Disruptive coloration (also known as disruptive camouflage or disruptive patterning) is a form of camouflage that works by breaking up the outlines of an animal, soldier or military hardware with a strongly contrasting pattern. It is often combined with other methods of crypsis including background colour matching and countershading; special cases are coincident disruptive coloration and the disruptive eye mask seen in some fishes, amphibians, and reptiles. It appears paradoxical as a way of not being seen, since disruption of outlines depends on high contrast, so the patches of colour are themselves conspicuous.

The importance of high-contrast patterns for successful disruption was predicted in general terms by the artist Abbott Thayer in 1909 and explicitly by the zoologist Hugh Cott in 1940. Later experimental research has started to confirm these predictions. Disruptive patterns work best when all their components match the background.

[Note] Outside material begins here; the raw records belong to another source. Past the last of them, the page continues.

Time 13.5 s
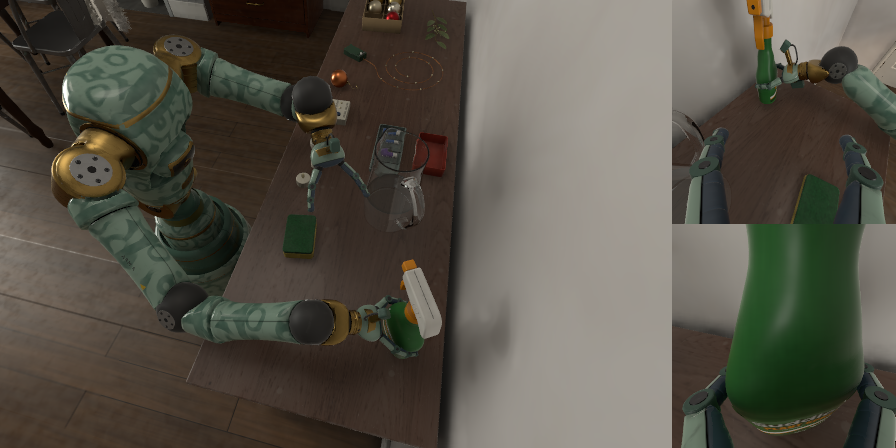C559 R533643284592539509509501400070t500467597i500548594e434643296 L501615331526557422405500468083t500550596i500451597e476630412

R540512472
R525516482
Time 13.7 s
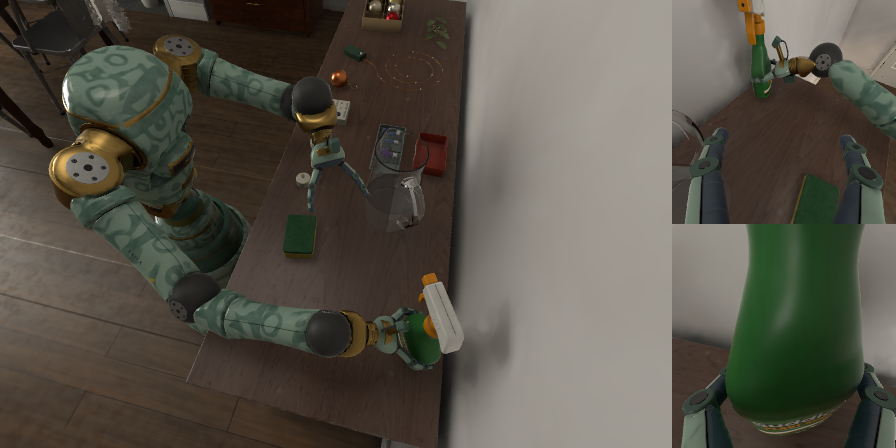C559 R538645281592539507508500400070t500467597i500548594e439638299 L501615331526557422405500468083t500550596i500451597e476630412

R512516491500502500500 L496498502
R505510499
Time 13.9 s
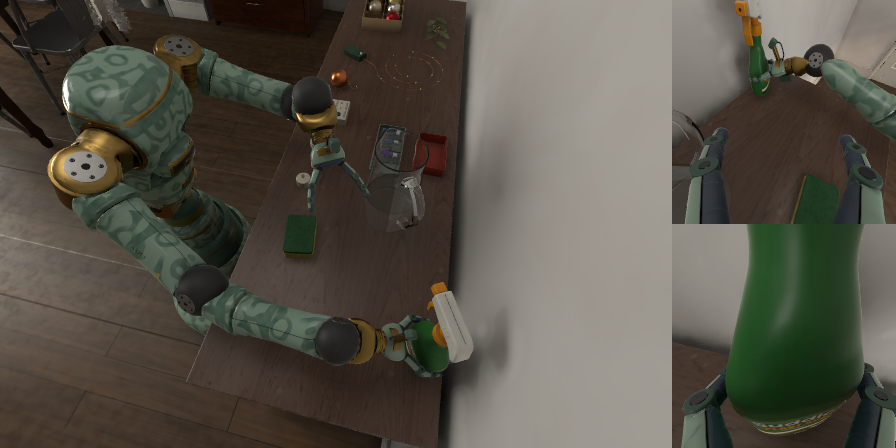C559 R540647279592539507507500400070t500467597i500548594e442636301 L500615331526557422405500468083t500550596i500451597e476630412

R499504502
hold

While background matching works best for a single background, disruptive coloration is a more effective strategy when an animal or a military vehicle may have a variety of backgrounds.

Conversely, poisonous or distasteful animals that advertise their presence with warning coloration (aposematism) use patterns that emphasize rather than disrupt their outlines. For example, skunks, salamanders and monarch butterflies all have high-contrast patterns that display their outlines.

Early research

The principle of "maximum disruptive contrast" in Hugh Cott's 1940 Adaptive Coloration in Animals, "showing the distractive effect upon the eye of patterns which contrast as violently as possible with the tone of their background". The examples are of a fish, an antelope, and a bird.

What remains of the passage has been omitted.